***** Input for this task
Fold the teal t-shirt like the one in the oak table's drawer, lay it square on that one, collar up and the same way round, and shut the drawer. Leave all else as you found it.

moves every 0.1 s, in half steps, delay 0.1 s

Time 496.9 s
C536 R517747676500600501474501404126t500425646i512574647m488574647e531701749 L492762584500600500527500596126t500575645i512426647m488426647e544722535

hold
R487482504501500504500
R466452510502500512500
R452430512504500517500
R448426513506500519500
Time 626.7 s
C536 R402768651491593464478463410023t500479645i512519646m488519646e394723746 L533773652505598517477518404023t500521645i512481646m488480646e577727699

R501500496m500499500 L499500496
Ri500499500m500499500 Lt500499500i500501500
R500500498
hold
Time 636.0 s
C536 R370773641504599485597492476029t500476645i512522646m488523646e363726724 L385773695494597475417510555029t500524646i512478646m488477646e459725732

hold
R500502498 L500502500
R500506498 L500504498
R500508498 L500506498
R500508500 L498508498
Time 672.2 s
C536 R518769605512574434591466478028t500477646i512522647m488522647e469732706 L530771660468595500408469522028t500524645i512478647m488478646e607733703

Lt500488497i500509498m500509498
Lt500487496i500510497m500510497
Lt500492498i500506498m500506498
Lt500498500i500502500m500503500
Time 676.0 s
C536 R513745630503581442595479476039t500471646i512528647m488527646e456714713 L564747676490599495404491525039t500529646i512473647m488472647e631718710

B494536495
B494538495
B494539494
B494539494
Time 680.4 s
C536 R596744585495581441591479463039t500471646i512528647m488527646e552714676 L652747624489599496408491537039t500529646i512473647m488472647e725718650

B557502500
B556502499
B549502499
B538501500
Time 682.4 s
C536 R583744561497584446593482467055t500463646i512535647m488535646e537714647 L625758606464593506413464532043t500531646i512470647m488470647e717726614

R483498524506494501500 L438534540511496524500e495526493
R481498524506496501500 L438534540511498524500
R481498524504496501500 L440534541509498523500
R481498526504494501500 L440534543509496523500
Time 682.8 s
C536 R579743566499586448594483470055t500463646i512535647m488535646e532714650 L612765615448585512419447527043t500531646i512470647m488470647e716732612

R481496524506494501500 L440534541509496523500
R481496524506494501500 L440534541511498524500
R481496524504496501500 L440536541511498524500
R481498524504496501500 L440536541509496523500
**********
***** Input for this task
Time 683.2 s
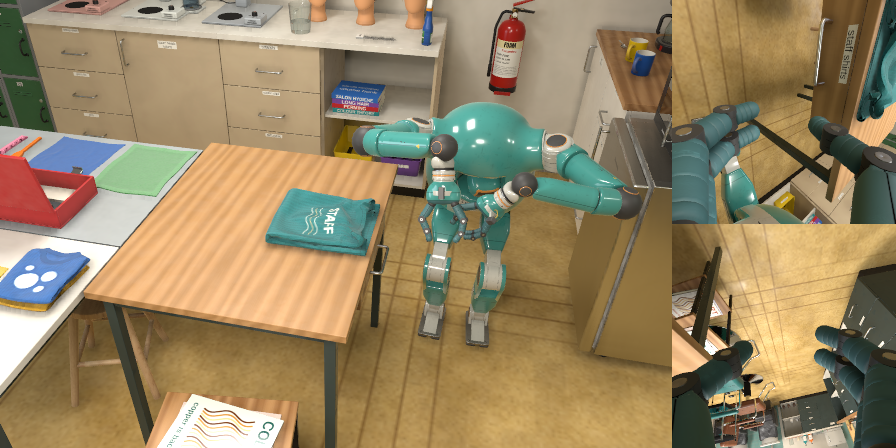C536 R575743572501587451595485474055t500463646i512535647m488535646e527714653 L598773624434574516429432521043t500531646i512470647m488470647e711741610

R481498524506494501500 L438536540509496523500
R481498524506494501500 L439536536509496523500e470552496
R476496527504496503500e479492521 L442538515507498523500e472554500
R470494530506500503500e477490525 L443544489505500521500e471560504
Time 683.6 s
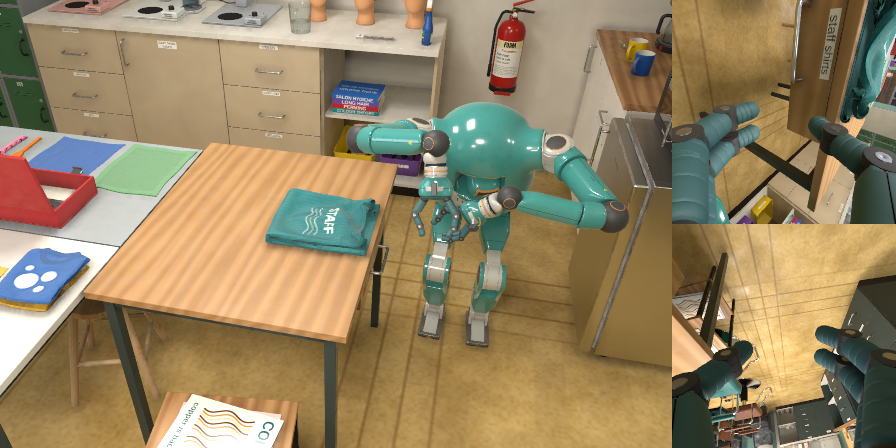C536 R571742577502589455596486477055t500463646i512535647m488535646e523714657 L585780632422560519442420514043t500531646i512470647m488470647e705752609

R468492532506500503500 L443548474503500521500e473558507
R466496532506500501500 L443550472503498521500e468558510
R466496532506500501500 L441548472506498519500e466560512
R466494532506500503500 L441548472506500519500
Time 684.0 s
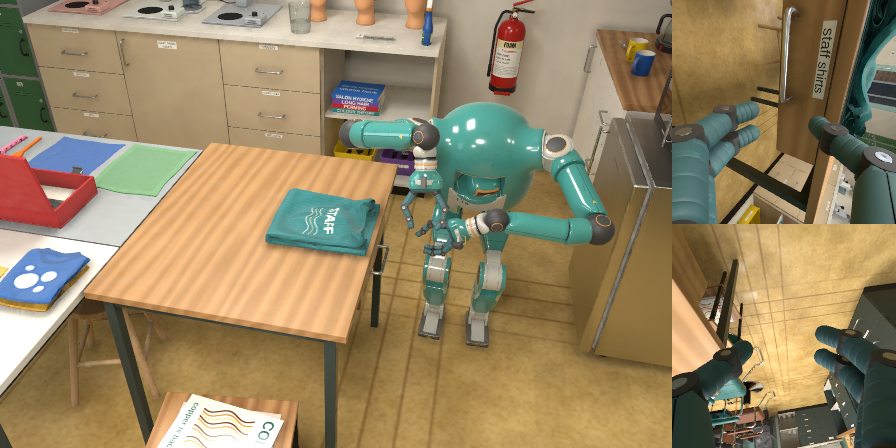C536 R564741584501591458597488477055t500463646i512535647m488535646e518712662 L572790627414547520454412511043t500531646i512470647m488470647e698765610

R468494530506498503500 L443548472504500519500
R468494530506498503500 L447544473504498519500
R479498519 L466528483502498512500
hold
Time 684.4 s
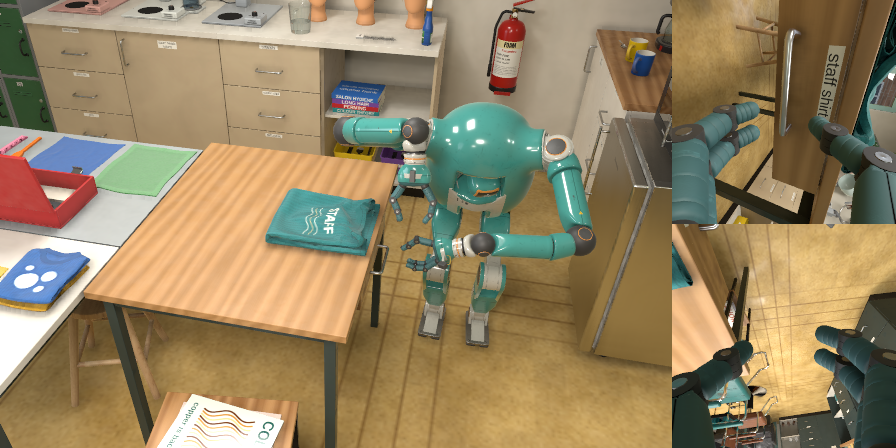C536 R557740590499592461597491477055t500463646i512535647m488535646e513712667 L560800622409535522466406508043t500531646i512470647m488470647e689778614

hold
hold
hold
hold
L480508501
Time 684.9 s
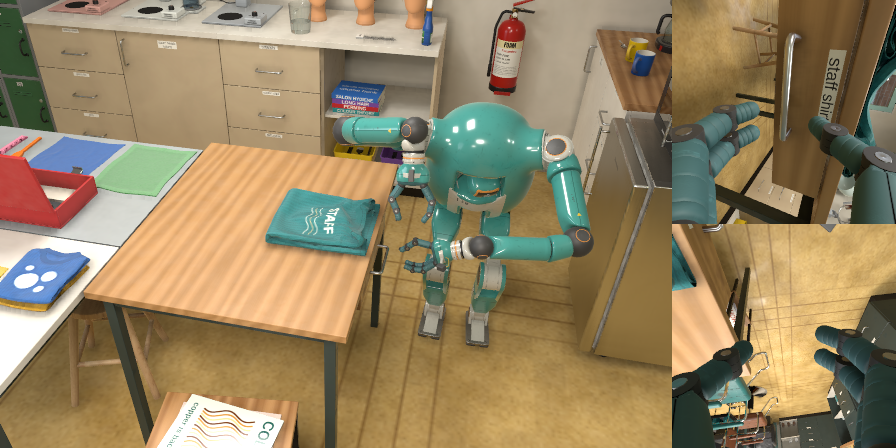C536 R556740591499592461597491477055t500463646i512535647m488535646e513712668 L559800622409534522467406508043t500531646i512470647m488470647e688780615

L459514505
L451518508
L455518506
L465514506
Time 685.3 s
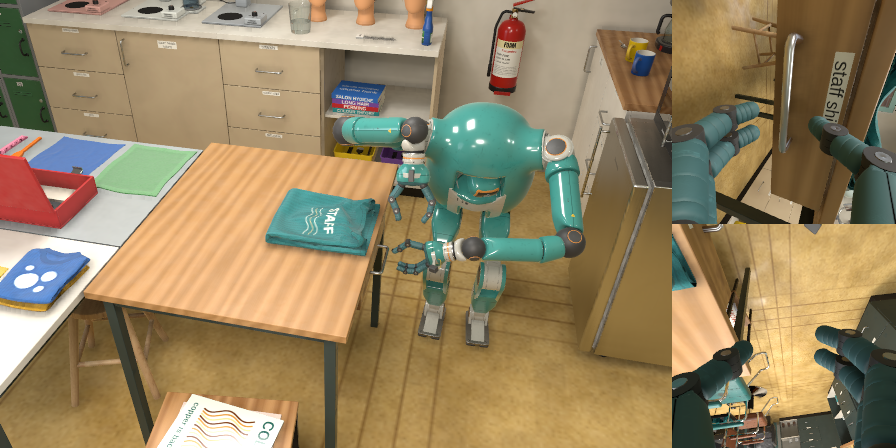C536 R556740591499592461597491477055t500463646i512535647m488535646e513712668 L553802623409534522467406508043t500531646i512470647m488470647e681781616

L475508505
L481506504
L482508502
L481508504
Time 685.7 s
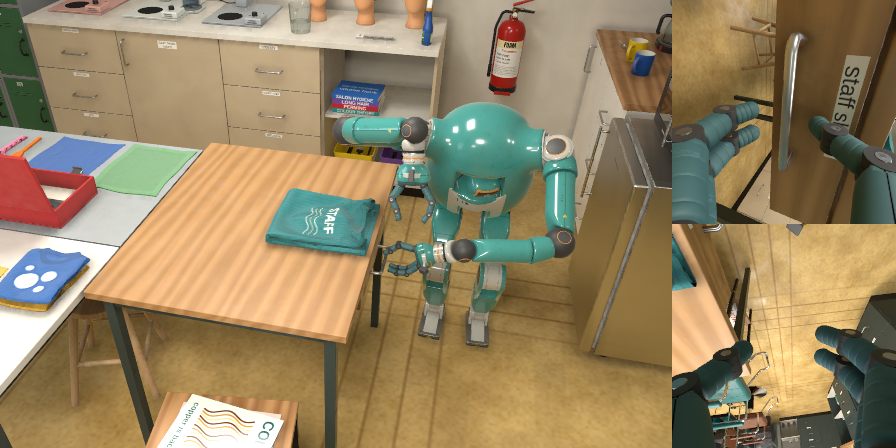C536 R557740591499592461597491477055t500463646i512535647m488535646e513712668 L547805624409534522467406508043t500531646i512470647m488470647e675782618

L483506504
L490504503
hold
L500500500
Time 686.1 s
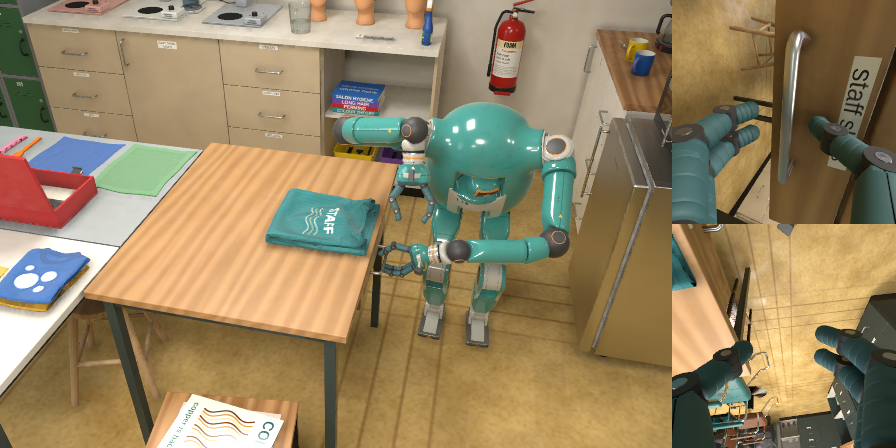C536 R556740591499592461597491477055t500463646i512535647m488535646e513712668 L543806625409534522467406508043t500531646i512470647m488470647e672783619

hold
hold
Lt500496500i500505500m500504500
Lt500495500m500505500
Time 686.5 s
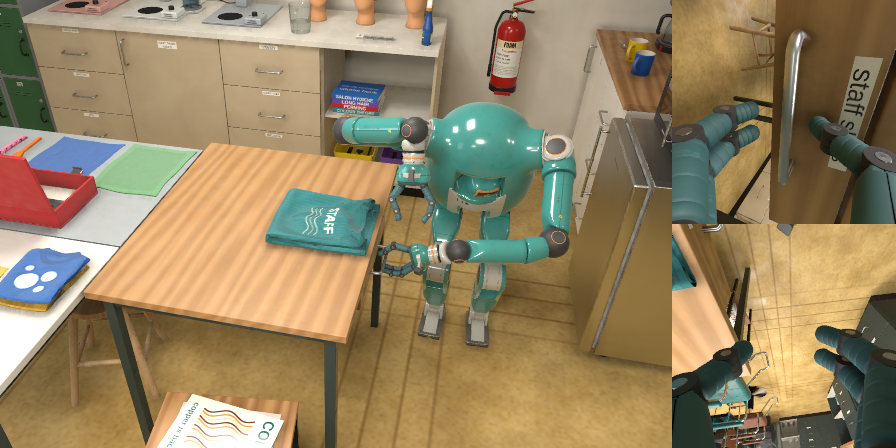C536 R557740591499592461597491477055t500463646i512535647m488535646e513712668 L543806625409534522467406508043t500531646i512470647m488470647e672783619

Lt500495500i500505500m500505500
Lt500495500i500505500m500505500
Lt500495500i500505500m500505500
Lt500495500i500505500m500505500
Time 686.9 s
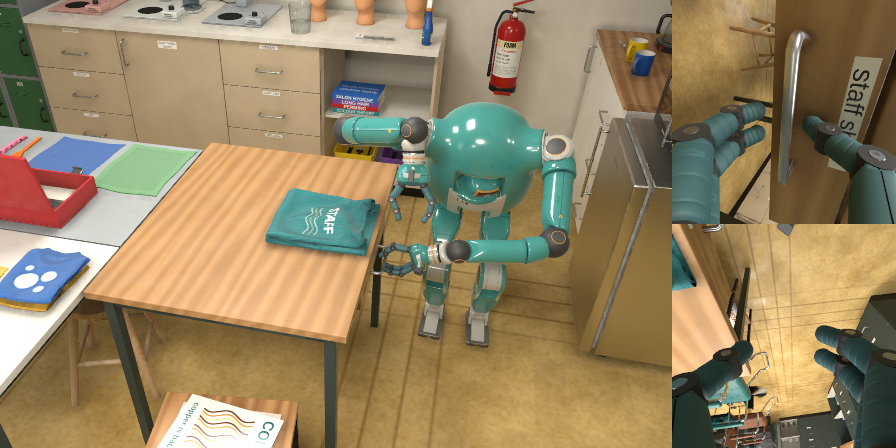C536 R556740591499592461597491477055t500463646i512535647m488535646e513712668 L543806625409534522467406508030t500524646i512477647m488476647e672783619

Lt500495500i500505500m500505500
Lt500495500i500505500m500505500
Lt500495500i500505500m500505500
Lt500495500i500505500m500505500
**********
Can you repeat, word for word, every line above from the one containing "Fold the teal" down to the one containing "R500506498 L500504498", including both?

Fold the teal t-shirt like the one in the oak table's drawer, lay it square on that one, collar up and the same way round, and shut the drawer. Leave all else as you found it.

moves every 0.1 s, in half steps, delay 0.1 s

Time 496.9 s
C536 R517747676500600501474501404126t500425646i512574647m488574647e531701749 L492762584500600500527500596126t500575645i512426647m488426647e544722535

hold
R487482504501500504500
R466452510502500512500
R452430512504500517500
R448426513506500519500
Time 626.7 s
C536 R402768651491593464478463410023t500479645i512519646m488519646e394723746 L533773652505598517477518404023t500521645i512481646m488480646e577727699

R501500496m500499500 L499500496
Ri500499500m500499500 Lt500499500i500501500
R500500498
hold
Time 636.0 s
C536 R370773641504599485597492476029t500476645i512522646m488523646e363726724 L385773695494597475417510555029t500524646i512478646m488477646e459725732

hold
R500502498 L500502500
R500506498 L500504498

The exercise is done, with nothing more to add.